You can try Jwasm which is compatible with Masm. Here is where you can find the Linux version too :

http://japheth.de/JWasm.html

dedndave


TASMUser

There is no general rule how to learn ASM. In my opinion you should start with BASIC.
With that you can learn building algorithms and basic data organization. After that you could try PASCAL and later C (not C++) to get more involved with data structures, procedures and their parameter interface (but don't use the newest high tech 1GByte super compiler!). Get a debugger, debug your simple programs, meanwhile study x86 programmers reference manuals and lot of other program examples. Get an assembler, TASM, JWASM or MASM are the best choice. Deny any other because they are incompatible and prissy. Once you get some acquaintance with computer structure and CPU registers start trying to (re)write your (debugged) programs with the assembler.

jj2007

Quote from: TASMUser on December 18, 2011, 08:38:24 PM
There is no general rule how to learn ASM. In my opinion you should start with BASIC.

"Programming from the Ground Up"
QuoteThis is an introductory book to programming and computer science using assembly language. It assumes the reader has never programmed before, and introduces the concepts of variables, functions, and flow control. The reason for using assembly language is to get the reader thinking in terms of how the computer actually works underneath. Knowing how the computer works from a "bare-metal" standpoint is often the difference between top-level programmers and programmers who can never quite master their art.

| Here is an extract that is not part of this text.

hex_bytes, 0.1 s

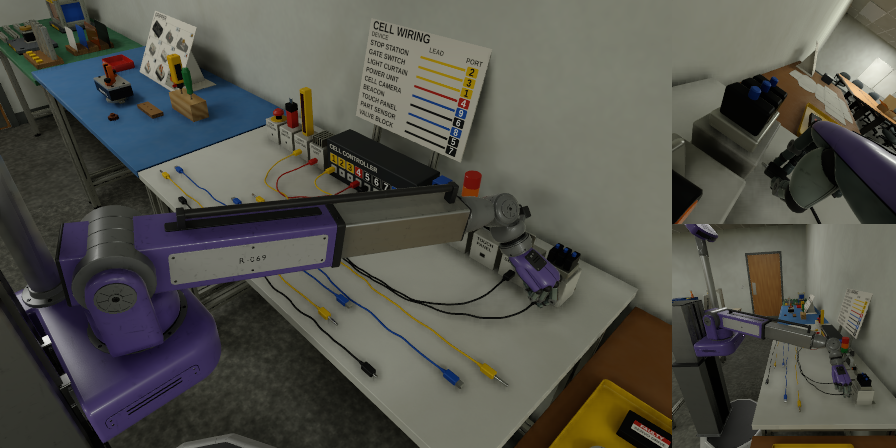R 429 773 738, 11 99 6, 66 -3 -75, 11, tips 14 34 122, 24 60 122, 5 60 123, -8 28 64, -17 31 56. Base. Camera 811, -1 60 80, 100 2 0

Good intentions. My "programming career" started with GfaBASIC, but soon I added (68000) Assembler for getting more speed. Difficult to say if starting from scratch with Assembler would have been a good idea - Donkey is the only one who has made it that way.

Normally I would offer MasmBasic as a solution to combine the two languages, but it would not work on Ubuntu. My advice: Go for JWasm, use your book, and start as early as possible to simplify frequent tasks by writing macros.